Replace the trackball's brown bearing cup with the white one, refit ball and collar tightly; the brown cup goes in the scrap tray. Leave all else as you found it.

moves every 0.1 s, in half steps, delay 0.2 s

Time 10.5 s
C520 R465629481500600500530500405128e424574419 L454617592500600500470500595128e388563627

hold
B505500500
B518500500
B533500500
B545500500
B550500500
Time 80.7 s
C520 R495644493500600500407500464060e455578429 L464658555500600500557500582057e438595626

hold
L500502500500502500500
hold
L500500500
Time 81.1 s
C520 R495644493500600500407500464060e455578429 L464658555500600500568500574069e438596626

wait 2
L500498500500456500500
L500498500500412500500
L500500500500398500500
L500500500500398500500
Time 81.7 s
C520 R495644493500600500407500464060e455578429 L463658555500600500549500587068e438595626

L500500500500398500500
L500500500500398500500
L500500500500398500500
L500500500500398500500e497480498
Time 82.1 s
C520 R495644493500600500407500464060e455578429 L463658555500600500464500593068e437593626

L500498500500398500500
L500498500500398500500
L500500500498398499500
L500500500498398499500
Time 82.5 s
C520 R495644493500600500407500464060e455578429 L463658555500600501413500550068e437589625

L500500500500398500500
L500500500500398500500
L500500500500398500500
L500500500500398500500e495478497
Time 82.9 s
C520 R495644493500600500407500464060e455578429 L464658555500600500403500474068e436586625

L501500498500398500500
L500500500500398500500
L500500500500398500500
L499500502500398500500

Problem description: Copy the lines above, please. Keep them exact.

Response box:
Replace the trackball's brown bearing cup with the white one, refit ball and collar tightly; the brown cup goes in the scrap tray. Leave all else as you found it.

moves every 0.1 s, in half steps, delay 0.2 s

Time 10.5 s
C520 R465629481500600500530500405128e424574419 L454617592500600500470500595128e388563627

hold
B505500500
B518500500
B533500500
B545500500
B550500500
Time 80.7 s
C520 R495644493500600500407500464060e455578429 L464658555500600500557500582057e438595626

hold
L500502500500502500500
hold
L500500500
Time 81.1 s
C520 R495644493500600500407500464060e455578429 L464658555500600500568500574069e438596626

wait 2
L500498500500456500500
L500498500500412500500
L500500500500398500500
L500500500500398500500
Time 81.7 s
C520 R495644493500600500407500464060e455578429 L463658555500600500549500587068e438595626

L500500500500398500500
L500500500500398500500
L500500500500398500500
L500500500500398500500e497480498
Time 82.1 s
C520 R495644493500600500407500464060e455578429 L463658555500600500464500593068e437593626

L500498500500398500500
L500498500500398500500
L500500500498398499500
L500500500498398499500
Time 82.5 s
C520 R495644493500600500407500464060e455578429 L463658555500600501413500550068e437589625

L500500500500398500500
L500500500500398500500
L500500500500398500500
L500500500500398500500e495478497
Time 82.9 s
C520 R495644493500600500407500464060e455578429 L464658555500600500403500474068e436586625

L501500498500398500500
L500500500500398500500
L500500500500398500500
L499500502500398500500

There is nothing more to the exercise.